Which dialect is unimportant, because that is too specific. It doesn't make sense that {{User zh}} doesn't exist, while {{User ar}} or {{User ms}} do. All are macrolanguages. Arabic or Malay speakers are likely to perceive themselves as speaking Arabic or Malay (not some variety that has an ISO code) when encountering non-speakers, the same way that Chinese speakers do. Wyang (talk) 02:37, 4 February 2013 (UTC)
Standard or most common Arabic (including certain colloquialism common to various dialects, loanwords) us "ar". For dialects we have "ary", "arz", etc. Arabic wan't heavily discussed, we didn't have battles and multiple votes about. As I said, a while ago we have reached a compromise for translations:
* Chinese:
*: Cantonese:
*: Mandarin:
*: Min Nan:
Having "Chinese" as the main header for entries was rejected by some of your compatriots and Taiwanese people and others. "Mandarin" is more specific than "Chinese". When one says "an Arabic word", no-one immediately question which variety, "a Chinese word" raises questions like "Mandarin or Cantonese". If we used zh instead of cmn, yue and nan a and "Chinese" instead of "Mandarin", "Cantonese" and "Min Nan" we would have a mix-up. In any case, things are the way they are, if you want to open this can of worms, then you can start a discussion in the Beer parlour. I personally don't want any change and other Chinese editors (native or learners) got used to the status quo. --Anatoli (обсудить/вклад) 03:03, 4 February 2013 (UTC)


* Chinese:
*: Cantonese: [[安全]]
*: Classical Chinese: [[安全]]
*: Gan: [[安全]]
*: Hakka: [[安全]]
*: Huizhou: [[安全]]
*: Jinyu: [[安全]]
*: Mandarin: [[安全]]
*: Middle Chinese: [[安全]]
*: Min Bei: [[安全]]
*: Min Dong: [[安全]]
*: Min Nan: [[安全]]
*: Min Zhong: [[安全]]
*: Old Chinese: [[安全]]
*: Pu Xian: [[安全]]
*: Xiang: [[安全]]
*: Wu: [[安全]]

as in 祕密 or 安全. Specificness is hardly an improvement. Besides, equating "Mandarin" with (or using it to denote) "Standard Chinese" or "Written vernacular Chinese" is just outright wrong. Wyang (talk) 03:17, 4 February 2013 (UTC)
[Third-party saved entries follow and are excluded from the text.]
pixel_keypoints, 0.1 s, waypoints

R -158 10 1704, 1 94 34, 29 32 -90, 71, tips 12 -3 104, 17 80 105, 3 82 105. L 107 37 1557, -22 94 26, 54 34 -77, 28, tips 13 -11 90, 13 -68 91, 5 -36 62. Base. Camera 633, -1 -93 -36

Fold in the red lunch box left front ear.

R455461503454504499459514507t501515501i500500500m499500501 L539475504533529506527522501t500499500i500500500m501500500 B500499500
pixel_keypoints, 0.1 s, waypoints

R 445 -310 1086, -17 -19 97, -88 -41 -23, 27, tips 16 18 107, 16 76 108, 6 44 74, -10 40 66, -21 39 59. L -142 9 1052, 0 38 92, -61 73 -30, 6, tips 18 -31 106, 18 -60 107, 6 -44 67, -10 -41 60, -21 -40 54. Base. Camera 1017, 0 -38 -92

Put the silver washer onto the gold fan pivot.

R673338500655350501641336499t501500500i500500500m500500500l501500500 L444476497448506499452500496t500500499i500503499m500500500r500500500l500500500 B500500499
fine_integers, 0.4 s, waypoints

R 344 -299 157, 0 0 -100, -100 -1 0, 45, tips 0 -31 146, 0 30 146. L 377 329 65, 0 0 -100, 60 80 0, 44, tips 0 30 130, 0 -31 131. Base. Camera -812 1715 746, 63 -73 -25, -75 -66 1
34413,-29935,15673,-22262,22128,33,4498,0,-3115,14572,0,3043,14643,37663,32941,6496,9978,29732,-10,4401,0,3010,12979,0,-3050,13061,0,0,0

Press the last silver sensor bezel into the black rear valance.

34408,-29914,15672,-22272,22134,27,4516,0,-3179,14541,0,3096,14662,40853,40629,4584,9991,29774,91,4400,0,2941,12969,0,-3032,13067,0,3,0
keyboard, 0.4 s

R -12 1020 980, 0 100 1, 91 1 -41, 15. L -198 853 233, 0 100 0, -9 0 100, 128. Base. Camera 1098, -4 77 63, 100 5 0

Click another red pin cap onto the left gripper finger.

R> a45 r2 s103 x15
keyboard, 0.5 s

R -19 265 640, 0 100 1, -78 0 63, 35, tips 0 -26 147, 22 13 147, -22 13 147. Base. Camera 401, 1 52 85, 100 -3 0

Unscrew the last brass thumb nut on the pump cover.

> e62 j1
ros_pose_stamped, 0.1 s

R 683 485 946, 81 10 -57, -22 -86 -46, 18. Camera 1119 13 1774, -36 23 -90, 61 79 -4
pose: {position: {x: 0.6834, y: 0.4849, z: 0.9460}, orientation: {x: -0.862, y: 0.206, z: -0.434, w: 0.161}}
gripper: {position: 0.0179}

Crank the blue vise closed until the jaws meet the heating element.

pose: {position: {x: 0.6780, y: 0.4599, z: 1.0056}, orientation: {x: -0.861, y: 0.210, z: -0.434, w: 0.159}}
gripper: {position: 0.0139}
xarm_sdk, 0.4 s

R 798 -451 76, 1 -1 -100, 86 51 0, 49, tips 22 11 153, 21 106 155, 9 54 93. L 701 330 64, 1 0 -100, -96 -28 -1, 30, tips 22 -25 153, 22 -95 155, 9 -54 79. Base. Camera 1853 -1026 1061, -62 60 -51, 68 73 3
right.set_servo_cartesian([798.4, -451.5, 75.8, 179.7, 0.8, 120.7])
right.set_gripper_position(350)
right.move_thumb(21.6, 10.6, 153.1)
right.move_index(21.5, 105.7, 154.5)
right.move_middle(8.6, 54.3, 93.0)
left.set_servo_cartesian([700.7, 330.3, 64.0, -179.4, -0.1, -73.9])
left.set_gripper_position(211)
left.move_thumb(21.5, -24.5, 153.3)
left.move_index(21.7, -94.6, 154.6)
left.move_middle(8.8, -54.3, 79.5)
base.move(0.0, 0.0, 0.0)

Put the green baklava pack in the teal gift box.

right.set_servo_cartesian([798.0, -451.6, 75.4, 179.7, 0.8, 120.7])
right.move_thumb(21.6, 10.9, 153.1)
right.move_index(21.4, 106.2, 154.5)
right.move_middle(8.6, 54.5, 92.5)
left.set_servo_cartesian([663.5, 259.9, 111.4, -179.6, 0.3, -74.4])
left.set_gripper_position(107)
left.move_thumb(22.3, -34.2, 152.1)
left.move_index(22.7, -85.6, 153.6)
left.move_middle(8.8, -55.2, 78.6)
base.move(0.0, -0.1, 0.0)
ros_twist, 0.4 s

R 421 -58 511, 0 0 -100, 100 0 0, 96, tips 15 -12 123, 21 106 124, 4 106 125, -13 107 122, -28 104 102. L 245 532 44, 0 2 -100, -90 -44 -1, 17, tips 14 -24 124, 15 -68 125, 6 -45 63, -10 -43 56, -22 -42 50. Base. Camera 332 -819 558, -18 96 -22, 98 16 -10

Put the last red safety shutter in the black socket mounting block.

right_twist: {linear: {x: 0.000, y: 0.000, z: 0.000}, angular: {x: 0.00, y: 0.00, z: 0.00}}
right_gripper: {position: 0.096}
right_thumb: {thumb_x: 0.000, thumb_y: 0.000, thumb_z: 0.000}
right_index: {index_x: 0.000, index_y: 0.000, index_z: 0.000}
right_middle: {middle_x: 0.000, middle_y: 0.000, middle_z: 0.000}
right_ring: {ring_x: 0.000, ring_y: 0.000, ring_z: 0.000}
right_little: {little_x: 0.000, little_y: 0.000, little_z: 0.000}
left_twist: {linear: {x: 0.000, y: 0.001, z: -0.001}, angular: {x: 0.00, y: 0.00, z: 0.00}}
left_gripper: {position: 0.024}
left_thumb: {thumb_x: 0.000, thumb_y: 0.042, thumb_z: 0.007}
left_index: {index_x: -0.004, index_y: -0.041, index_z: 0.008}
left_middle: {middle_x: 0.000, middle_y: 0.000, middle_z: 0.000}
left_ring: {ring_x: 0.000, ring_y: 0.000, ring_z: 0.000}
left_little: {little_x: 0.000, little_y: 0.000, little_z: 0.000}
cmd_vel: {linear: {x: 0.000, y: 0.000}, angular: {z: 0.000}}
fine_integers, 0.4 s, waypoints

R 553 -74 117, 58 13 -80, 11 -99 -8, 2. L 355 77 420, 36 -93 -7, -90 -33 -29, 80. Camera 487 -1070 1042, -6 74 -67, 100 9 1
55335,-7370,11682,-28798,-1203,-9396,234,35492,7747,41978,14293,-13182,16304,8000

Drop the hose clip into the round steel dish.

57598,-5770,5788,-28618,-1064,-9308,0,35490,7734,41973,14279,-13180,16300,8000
Thank you for the great Mandarin entries, as well as the Korean bits... if you're ever looking for more red links to create, there are a bunch at User:Tooironic#Common Words that could use some attention. Again, thanks! —Μετάknowledgediscuss/deeds 05:30, 5 February 2013 (UTC)

OK. Is there a longer list? Wyang (talk) 05:35, 5 February 2013 (UTC)
Yeah, there's also Appendix:HSK list of Mandarin words/Elementary Mandarin (almost done) + Intermediate + Advanced. Please use the HSK categories as in the example entries (most bluelinked belong to them) if you decide to work on them. Note the difference between trad. and simp. in categorizations. --Anatoli (обсудить/вклад) 05:42, 5 February 2013 (UTC)
Thanks. I've updated {{cmn new}} to account for those (damn) templates. Wyang (talk) 05:59, 5 February 2013 (UTC)
I wouldn't have a clue how to use it but thanks. Perhaps it's just easier to create entries manually. --Anatoli (обсудить/вклад) 06:12, 5 February 2013 (UTC)
Awesome template! @Anatoli, I made a generalised version independently based on the same idea at {{new entry}}, but it's a lot worse because it's mainly for minority languages with less infrastructure. For this one, the documentation is currently at Template talk:cmn new. —Μετάknowledgediscuss/deeds 06:45, 5 February 2013 (UTC)
I've seen it but I still don't understand. Do I need to add it to my User:Atitarev/common.js to be able to use it? What triggers this template and when and how do I use the parameters? --Anatoli (обсудить/вклад) 07:04, 5 February 2013 (UTC)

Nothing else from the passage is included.